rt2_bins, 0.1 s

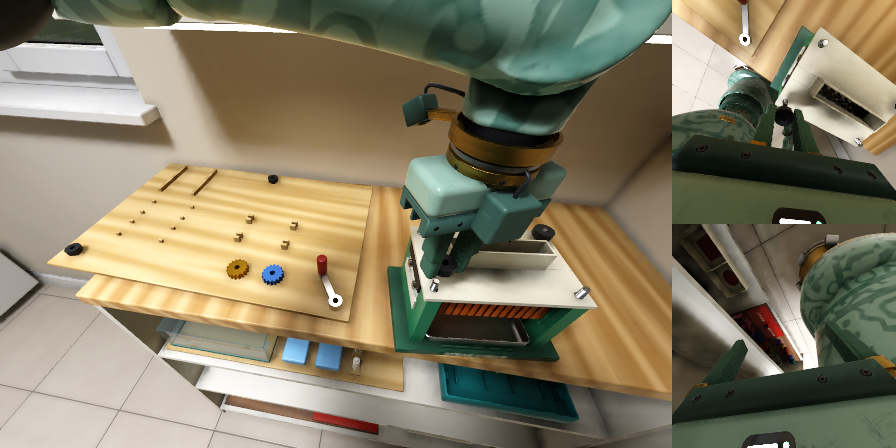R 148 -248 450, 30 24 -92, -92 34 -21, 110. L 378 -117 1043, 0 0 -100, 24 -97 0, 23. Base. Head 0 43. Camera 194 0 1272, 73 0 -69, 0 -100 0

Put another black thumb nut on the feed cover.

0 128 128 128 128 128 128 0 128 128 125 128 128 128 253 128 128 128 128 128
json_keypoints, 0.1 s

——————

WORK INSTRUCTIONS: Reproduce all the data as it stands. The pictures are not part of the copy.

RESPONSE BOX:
rt2_bins, 0.1 s

R 148 -248 450, 30 24 -92, -92 34 -21, 110. L 378 -117 1043, 0 0 -100, 24 -97 0, 23. Base. Head 0 43. Camera 194 0 1272, 73 0 -69, 0 -100 0

Put another black thumb nut on the feed cover.

0 128 128 128 128 128 128 0 128 128 125 128 128 128 253 128 128 128 128 128
json_keypoints, 0.1 s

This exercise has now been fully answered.